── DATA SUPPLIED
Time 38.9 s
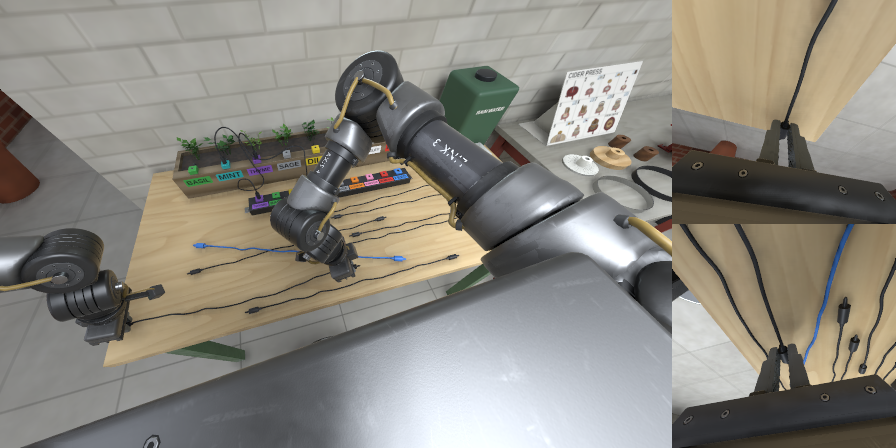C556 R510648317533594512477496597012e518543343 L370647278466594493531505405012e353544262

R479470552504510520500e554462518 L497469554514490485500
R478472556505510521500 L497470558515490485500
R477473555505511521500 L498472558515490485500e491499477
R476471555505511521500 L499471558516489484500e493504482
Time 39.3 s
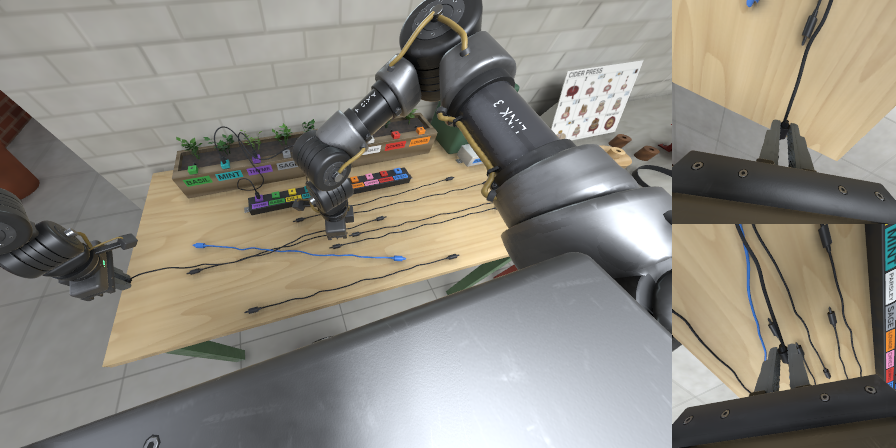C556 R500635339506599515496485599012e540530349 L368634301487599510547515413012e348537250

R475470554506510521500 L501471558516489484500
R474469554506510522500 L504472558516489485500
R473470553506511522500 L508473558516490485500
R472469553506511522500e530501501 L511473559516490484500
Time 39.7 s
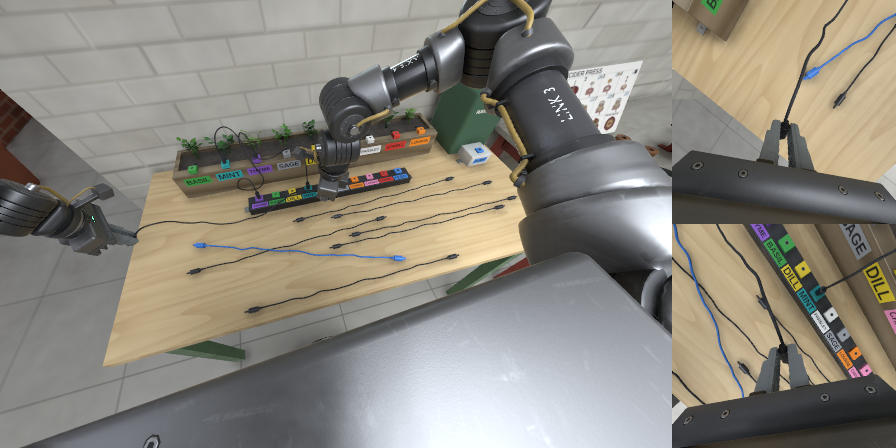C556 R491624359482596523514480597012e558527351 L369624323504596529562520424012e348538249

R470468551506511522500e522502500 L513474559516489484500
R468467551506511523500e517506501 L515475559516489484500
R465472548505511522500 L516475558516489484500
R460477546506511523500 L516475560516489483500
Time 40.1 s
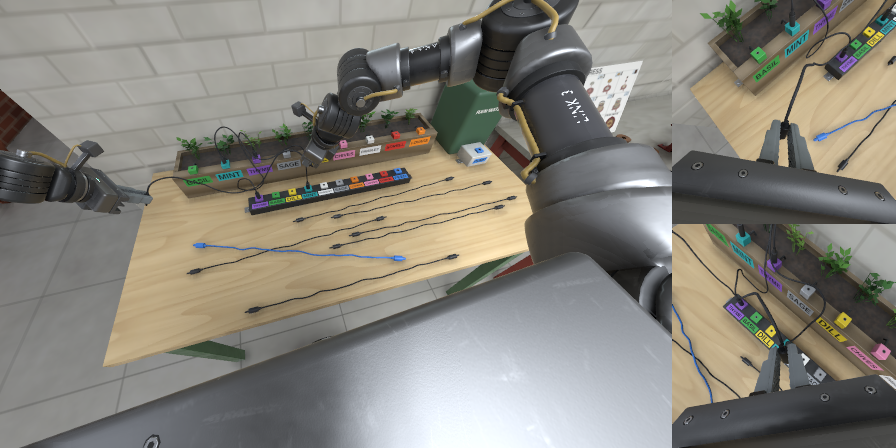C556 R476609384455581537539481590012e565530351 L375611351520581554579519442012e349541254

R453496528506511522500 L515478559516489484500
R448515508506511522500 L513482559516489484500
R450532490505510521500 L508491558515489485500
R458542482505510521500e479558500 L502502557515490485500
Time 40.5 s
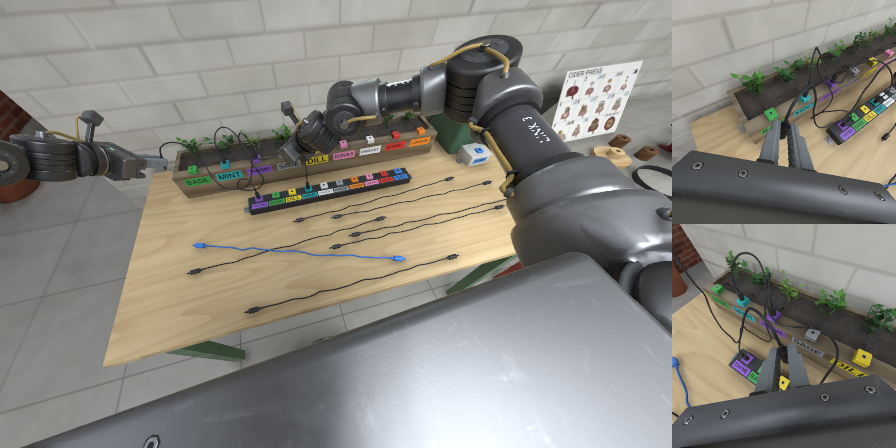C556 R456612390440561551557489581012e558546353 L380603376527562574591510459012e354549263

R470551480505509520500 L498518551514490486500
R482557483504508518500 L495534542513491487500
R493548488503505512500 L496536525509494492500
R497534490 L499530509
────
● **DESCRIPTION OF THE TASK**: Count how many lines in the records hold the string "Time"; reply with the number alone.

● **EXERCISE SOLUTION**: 5